Figure 2 internal SEM topography of a formed hydrogel after lyophilization. As can be seen from the figure, the composite hydrogel has an interwoven ultrafine fiber structure inside.
FIG. 3 SEM (left) and TEM (right) images of Pd NPs supported on the surface of a prepared DACO-PDA fiber. As can be seen from the SEM (left) and TEM (right) images, the Pd NPs are randomly distributed on the surface of the cellulose material, and the particle size ranges from 15 to 40 nm.
FIG. 4 compares the tensile stress-strain curves of various hydrogels. As can be seen, the hydrogel prepared in the first example can withstand higher tensile stress. The addition of DACO-PDA @ Pd NPs prepared in example one significantly improved the strength of the hydrogel compared to pure PAA and SA hydrogels. Wherein SA is sodium alginate gel, PAA is polyacrylic acid, DPA is hydrogel without sodium alginate (DACO-PDA-PAA @ Pd NPs), and DPAS is prepared (DACO-PDA-PAA-SA @ Pd NPs) composite hydrogel.
Figure 5 example 5 cycle tensile load-unload curve for a hydrogel prepared as described above. As can be seen, the load-unload compression curve after 5 cycles remained almost unchanged, indicating that the prepared hydrogel had good recovery ability.
FIG. 6 is a cyclic compressive stress-strain curve for various hydrogels. As can be seen, the hydrogel prepared can withstand higher tensile stress. The addition of the DACO-PDA @ Pd NPs obtained in example one significantly improved the strength of the hydrogel compared to the pure PAA and SA hydrogels.
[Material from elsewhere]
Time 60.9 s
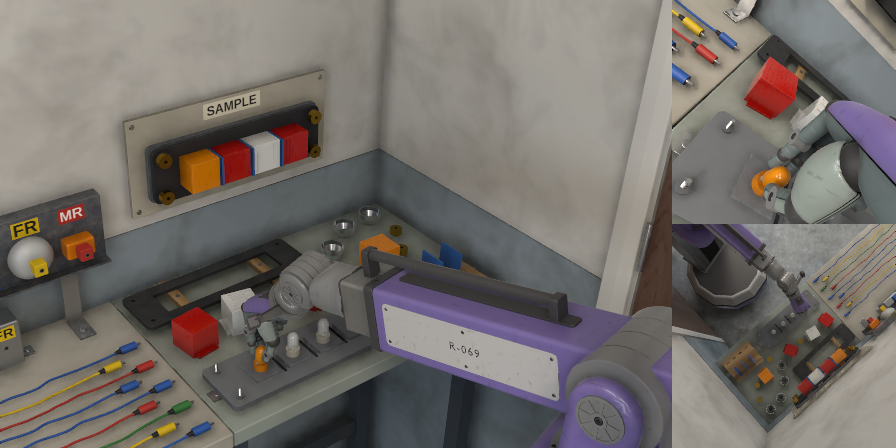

Wherein SA is sodium alginate gel, PAA is polyacrylic acid, DPA is hydrogel without sodium alginate (DACO-PDA-PAA @ Pd NPs), and DPAS is prepared (DACO-PDA-PAA-SA @ Pd NPs) composite hydrogel.
Figure 7 example a crack recovery test of the hydrogel prepared. As can be seen, when the cut hydrogel was left to stand for a certain period of time (2 hours), the cracks of the hydrogel gradually disappeared. The prepared hydrogel has good self-repairing performance.
Figure 8 example a tensile image of the as-prepared hydrogel and a self-healing 2h tensile image of the hydrogel after cutting (left), and tensile stress-strain curves of the original hydrogel and the healing hydrogel after healing for 2h (right). In the self-repaired hydrogel, a remarkable stretching mode can be observed at a fracture part, but the fracture does not occur. From the viewpoint of tensile properties, the cut hydrogel was recovered for 2 hours (about 90% of the original) after self-healing.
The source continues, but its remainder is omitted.